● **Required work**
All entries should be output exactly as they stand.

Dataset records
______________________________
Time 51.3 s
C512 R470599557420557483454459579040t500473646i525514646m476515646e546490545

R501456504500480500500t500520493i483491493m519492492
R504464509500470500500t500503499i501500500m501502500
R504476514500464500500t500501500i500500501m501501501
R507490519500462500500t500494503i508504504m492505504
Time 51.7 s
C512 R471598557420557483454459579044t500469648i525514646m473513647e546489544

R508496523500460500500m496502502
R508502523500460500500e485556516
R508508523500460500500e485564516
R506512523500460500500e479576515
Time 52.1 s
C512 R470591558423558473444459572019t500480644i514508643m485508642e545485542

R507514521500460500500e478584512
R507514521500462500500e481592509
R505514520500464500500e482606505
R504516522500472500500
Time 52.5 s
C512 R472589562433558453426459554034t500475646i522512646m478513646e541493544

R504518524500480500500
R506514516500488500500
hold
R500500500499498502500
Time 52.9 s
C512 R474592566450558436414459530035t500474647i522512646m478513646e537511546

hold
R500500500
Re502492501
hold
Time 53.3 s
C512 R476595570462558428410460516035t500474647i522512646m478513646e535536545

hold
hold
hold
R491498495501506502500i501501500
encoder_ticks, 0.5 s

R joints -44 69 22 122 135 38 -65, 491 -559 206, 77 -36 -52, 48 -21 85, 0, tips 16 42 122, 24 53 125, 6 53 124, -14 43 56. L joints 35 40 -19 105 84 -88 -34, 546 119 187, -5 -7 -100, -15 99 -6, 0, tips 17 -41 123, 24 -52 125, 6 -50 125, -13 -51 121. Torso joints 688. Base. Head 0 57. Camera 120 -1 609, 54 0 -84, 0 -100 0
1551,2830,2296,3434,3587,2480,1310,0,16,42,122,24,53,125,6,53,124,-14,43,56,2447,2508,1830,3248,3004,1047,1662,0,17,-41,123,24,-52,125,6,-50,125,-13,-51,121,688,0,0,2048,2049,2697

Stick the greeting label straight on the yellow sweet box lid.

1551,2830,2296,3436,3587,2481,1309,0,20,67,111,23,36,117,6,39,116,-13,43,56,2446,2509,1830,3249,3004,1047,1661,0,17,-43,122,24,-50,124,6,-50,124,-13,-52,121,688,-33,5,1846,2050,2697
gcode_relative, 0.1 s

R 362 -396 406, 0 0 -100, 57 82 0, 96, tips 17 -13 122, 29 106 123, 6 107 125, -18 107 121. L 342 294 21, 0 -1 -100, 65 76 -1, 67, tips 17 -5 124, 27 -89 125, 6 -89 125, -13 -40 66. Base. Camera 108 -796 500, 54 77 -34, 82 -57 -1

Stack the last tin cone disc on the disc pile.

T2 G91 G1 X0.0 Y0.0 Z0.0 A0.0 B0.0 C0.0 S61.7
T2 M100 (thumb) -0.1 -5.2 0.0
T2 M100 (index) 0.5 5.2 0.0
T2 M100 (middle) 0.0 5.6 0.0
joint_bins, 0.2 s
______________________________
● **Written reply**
Time 51.3 s
C512 R470599557420557483454459579040t500473646i525514646m476515646e546490545

R501456504500480500500t500520493i483491493m519492492
R504464509500470500500t500503499i501500500m501502500
R504476514500464500500t500501500i500500501m501501501
R507490519500462500500t500494503i508504504m492505504
Time 51.7 s
C512 R471598557420557483454459579044t500469648i525514646m473513647e546489544

R508496523500460500500m496502502
R508502523500460500500e485556516
R508508523500460500500e485564516
R506512523500460500500e479576515
Time 52.1 s
C512 R470591558423558473444459572019t500480644i514508643m485508642e545485542

R507514521500460500500e478584512
R507514521500462500500e481592509
R505514520500464500500e482606505
R504516522500472500500
Time 52.5 s
C512 R472589562433558453426459554034t500475646i522512646m478513646e541493544

R504518524500480500500
R506514516500488500500
hold
R500500500499498502500
Time 52.9 s
C512 R474592566450558436414459530035t500474647i522512646m478513646e537511546

hold
R500500500
Re502492501
hold
Time 53.3 s
C512 R476595570462558428410460516035t500474647i522512646m478513646e535536545

hold
hold
hold
R491498495501506502500i501501500
encoder_ticks, 0.5 s

R joints -44 69 22 122 135 38 -65, 491 -559 206, 77 -36 -52, 48 -21 85, 0, tips 16 42 122, 24 53 125, 6 53 124, -14 43 56. L joints 35 40 -19 105 84 -88 -34, 546 119 187, -5 -7 -100, -15 99 -6, 0, tips 17 -41 123, 24 -52 125, 6 -50 125, -13 -51 121. Torso joints 688. Base. Head 0 57. Camera 120 -1 609, 54 0 -84, 0 -100 0
1551,2830,2296,3434,3587,2480,1310,0,16,42,122,24,53,125,6,53,124,-14,43,56,2447,2508,1830,3248,3004,1047,1662,0,17,-41,123,24,-52,125,6,-50,125,-13,-51,121,688,0,0,2048,2049,2697

Stick the greeting label straight on the yellow sweet box lid.

1551,2830,2296,3436,3587,2481,1309,0,20,67,111,23,36,117,6,39,116,-13,43,56,2446,2509,1830,3249,3004,1047,1661,0,17,-43,122,24,-50,124,6,-50,124,-13,-52,121,688,-33,5,1846,2050,2697
gcode_relative, 0.1 s

R 362 -396 406, 0 0 -100, 57 82 0, 96, tips 17 -13 122, 29 106 123, 6 107 125, -18 107 121. L 342 294 21, 0 -1 -100, 65 76 -1, 67, tips 17 -5 124, 27 -89 125, 6 -89 125, -13 -40 66. Base. Camera 108 -796 500, 54 77 -34, 82 -57 -1

Stack the last tin cone disc on the disc pile.

T2 G91 G1 X0.0 Y0.0 Z0.0 A0.0 B0.0 C0.0 S61.7
T2 M100 (thumb) -0.1 -5.2 0.0
T2 M100 (index) 0.5 5.2 0.0
T2 M100 (middle) 0.0 5.6 0.0
joint_bins, 0.2 s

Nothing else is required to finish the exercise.